Plantar fascia tears are like uninvited roadblocks on the path to athletic endeavours and everyday mobility, but with the right management, the road to recovery can be smooth and sure. Sandy from Logan Physio shares his progress from the one-month mark to close to two months post-injury, providing insight into the healing journey and the importance of adhering to best practice guidelines for managing a plantar fascia tear.

Month 1: Building Foundations of Rehabilitation

As Sandy steps into the one-month point, a significant leap in the plantar fascia recovery timeline he is walking free of walking aides and the moonboot which had been so helpful in the early week . He experiences minimal pain while wearing normal shoes, however discomfort in bare feet or thongs signals that healing is ongoing.

This distinction suggests healing is occurring but not complete and thus gradual exposure to stress on the foot is required to build tolerance.

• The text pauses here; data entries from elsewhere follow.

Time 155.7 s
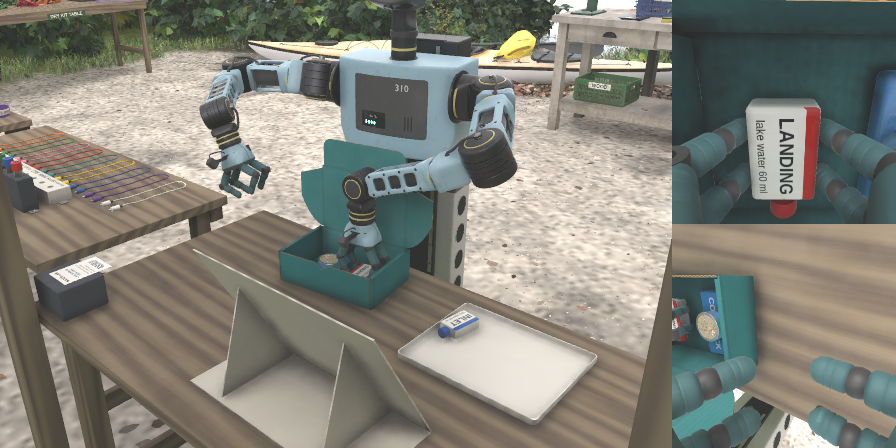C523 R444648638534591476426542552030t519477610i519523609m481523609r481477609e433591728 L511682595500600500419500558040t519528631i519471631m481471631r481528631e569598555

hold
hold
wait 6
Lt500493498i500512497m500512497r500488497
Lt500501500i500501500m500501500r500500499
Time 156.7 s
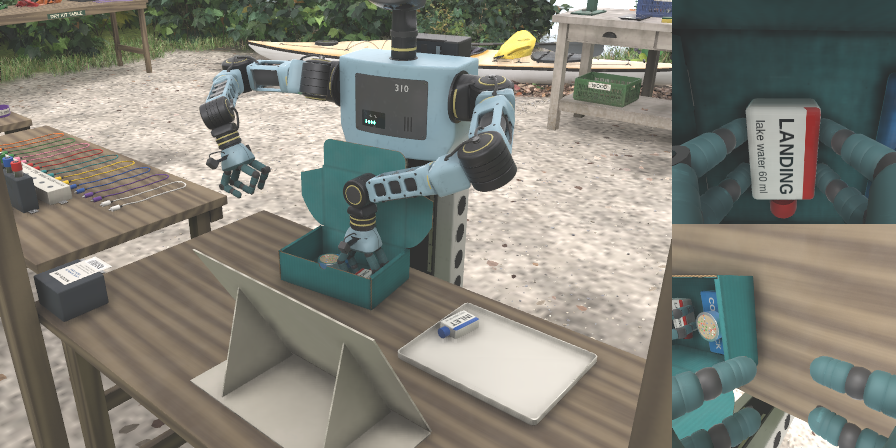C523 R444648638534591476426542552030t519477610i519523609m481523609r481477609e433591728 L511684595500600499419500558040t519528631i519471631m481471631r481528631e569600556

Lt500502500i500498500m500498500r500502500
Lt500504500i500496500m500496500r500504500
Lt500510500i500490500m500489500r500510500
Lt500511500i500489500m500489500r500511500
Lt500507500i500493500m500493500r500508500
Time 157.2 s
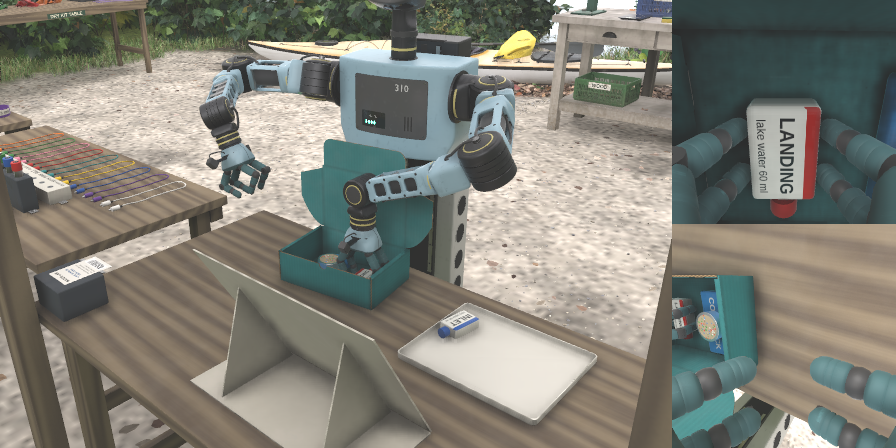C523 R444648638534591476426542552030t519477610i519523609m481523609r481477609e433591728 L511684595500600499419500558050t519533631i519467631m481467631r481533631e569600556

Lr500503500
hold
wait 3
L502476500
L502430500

Throughout the week, Sandy undergoes massage sessions to promote circulation and reducing potential scar tissue buildup. He carefully tapes her foot to provide additional support that limits excessive stretch on the healing fascia.

A vital addition to her exercise regimen is the careful integration of calf raises with a toe stretch, brilliantly combining muscle strengthening with a gentle stretch of the plantar fascia. This dual approach aligns with recommended exercise protocols emphasizing both strengthening and flexibility.

Walking: A Natural Progression of Healing

Sandy champions walking as a pivotal rehabilitation activity. Steady, controlled ambulation matches the guidelines that suggest using walking to reintroduce weight-bearing and encourage functional movement patterns. He’s cautiously optimistic about a reintroduction of jogging at this stage as an eventual return to long distance running is the goal of rehabilitation, and at this stage Sandy had even participated in some light social tennis, showcasing a carefully graded approach to returning to sport-related activities.

Week 7: Challenging the Last Stretch of Recovery

By week 7, Sandy feels 80% healed but acknowledges that the remaining 20% of recovery will require significant effort, echoing the commonly held view that the final phases of recovery are the most challenging. He continues his exercise routine with focused dedication—walking regularly despite some discomfort from hard surfaces like concrete and shopping centres.

Advancing the Exercise Regimen

Sandy progresses to include squats and lunges, layered with calf raises, to address a slight weakening in his quadriceps—demonstrating functional movements that challenge multiple muscle groups. These exercises are not just about building strength; they also maintain flexibility and function in the plantar fascia and calf, all of which are critical for full recovery. In later stages weights will be added as will more dynamic exercises such as jump squats, stepping lunges and a gradual return to running using intervals, paced repeats, hill repeats and endurance runs.